What Will You Actually Do?
- Draft and negotiate the core deal document (the purchase agreement or merger agreement)
- Conduct and manage due diligence — reviewing the target company’s contracts, liabilities, and risks
- Advise boards of directors on their fiduciary duties when considering a deal
- Coordinate with regulators (e.g., antitrust authorities) to get the deal approved
- Manage deal timelines and the many workstreams needed to close a transaction
As a Junior Lawyer, Expect To…
- Review and summarize contracts during due diligence
- Draft ancillary documents (officer’s certificates, closing checklists, board resolutions)
- Manage deal rooms and track open issues lists
- Coordinate with specialists in tax, employment, IP, and regulatory to keep the deal on track
This Might Be a Good Fit If You…
- Enjoy working on business problems and big transactions
- Are comfortable working under pressure with tight deadlines
- Like variety — no two deals are the same
- Want exposure to a wide range of industries and business issues
Key Terms to Know
- Due Diligence: The process of investigating a target company before a deal — reviewing its contracts, financials, liabilities, and legal risks.

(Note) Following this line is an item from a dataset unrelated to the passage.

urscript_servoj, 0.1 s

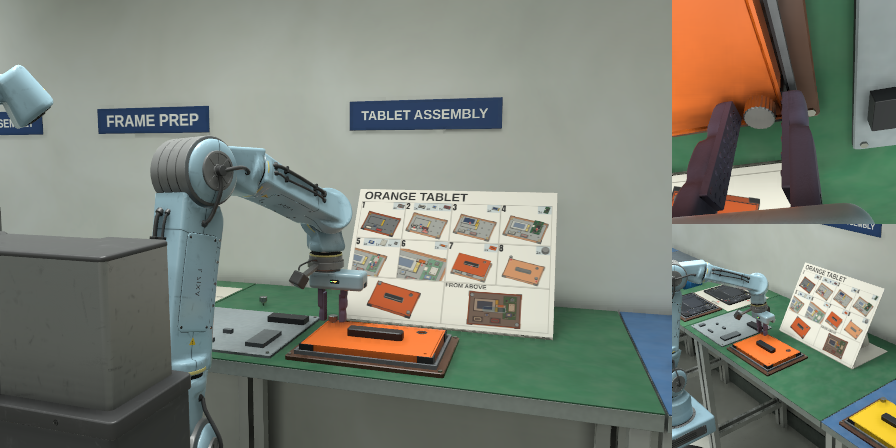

- Purchase Agreement: The main contract governing the sale — sets out the price, conditions, representations, and obligations of each party.
- Representations and Warranties: Statements of fact made by the seller about the business being sold. If they turn out to be false, the buyer may have a claim.
- Closing: The moment the deal is legally completed and ownership is transferred.
- Indemnification: A promise by one party to compensate the other if certain losses occur after closing (e.g., if a hidden liability surfaces).